Gender medicine: effects of sex and gender on cardiovascular disease manifestation and outcomes

Affiliations
Review

Gender medicine: effects of sex and gender on cardiovascular disease manifestation and outcomes

Vera Regitz-Zagrosek et al. Nat Rev Cardiol. 2023 Apr.

Abstract

Despite a growing body of evidence, the distinct contributions of biological sex and the sociocultural dimension of gender to the manifestations and outcomes of ischaemic heart disease and heart failure remain unknown. The intertwining of sex-based differences in genetic and hormonal mechanisms with the complex dimension of gender and its different components and determinants that result in different disease phenotypes in women and men needs to be elucidated. The relative contribution of purely biological factors, such as genes and hormones, to cardiovascular phenotypes and outcomes is not yet fully understood. Increasing awareness of the effects of gender has led to efforts to measure gender in retrospective and prospective clinical studies and the development of gender scores.

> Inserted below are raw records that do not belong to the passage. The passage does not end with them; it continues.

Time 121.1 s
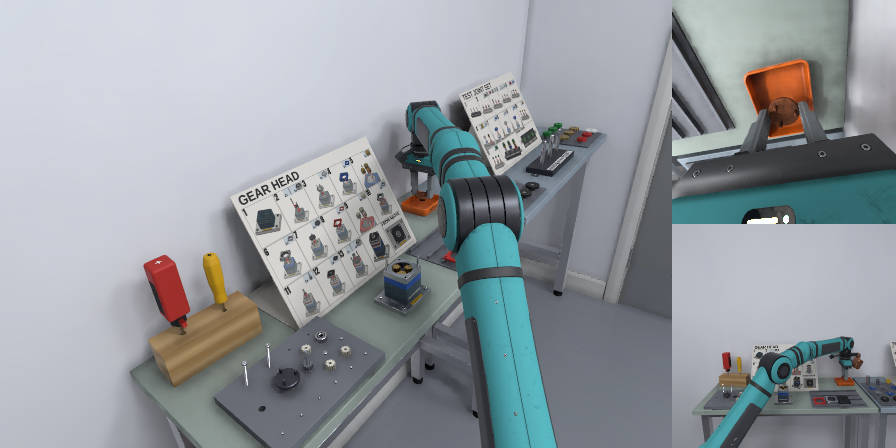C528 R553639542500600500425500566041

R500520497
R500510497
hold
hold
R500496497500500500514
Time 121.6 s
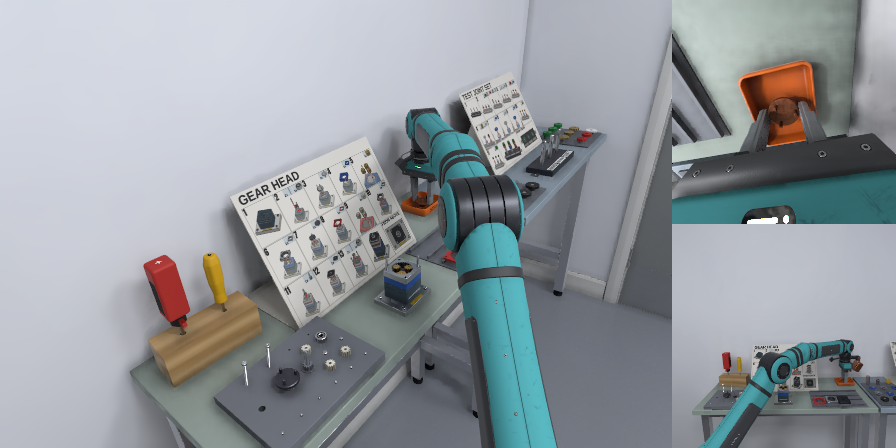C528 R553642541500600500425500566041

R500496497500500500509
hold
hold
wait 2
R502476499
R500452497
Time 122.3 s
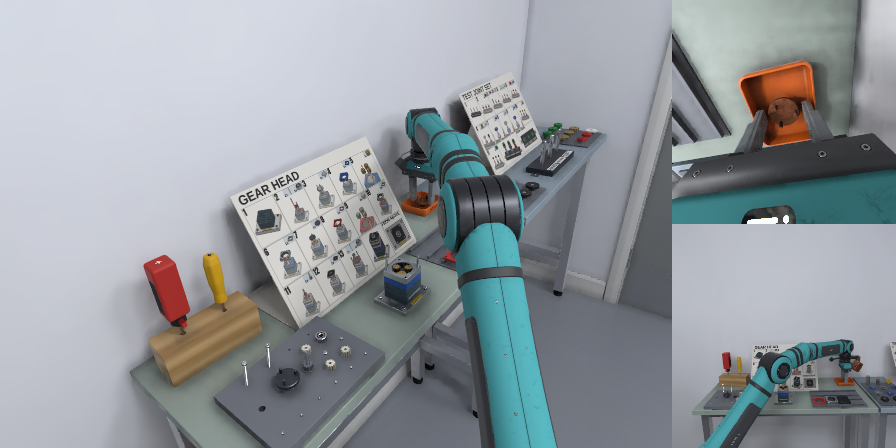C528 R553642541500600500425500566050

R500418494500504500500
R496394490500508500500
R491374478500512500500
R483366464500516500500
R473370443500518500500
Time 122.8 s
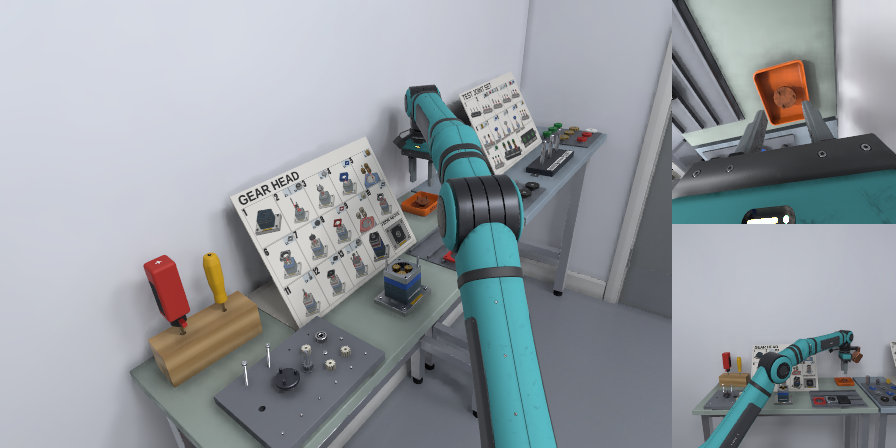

However, the synergistic or opposing effects of sex and gender on cardiovascular traits and on ischaemic heart disease and heart failure mechanisms have not yet been systematically described. Furthermore, specific considerations of sex-related and gender-related factors in gender dysphoria or in heart-brain interactions and their association with cardiovascular disease are still lacking. In this Review, we summarize contemporary evidence on the distinct effects of sex and gender as well as of their interactions on cardiovascular disease and how they favourably or unfavourably influence the pathogenesis, clinical manifestations and treatment responses in patients with ischaemic heart disease or heart failure.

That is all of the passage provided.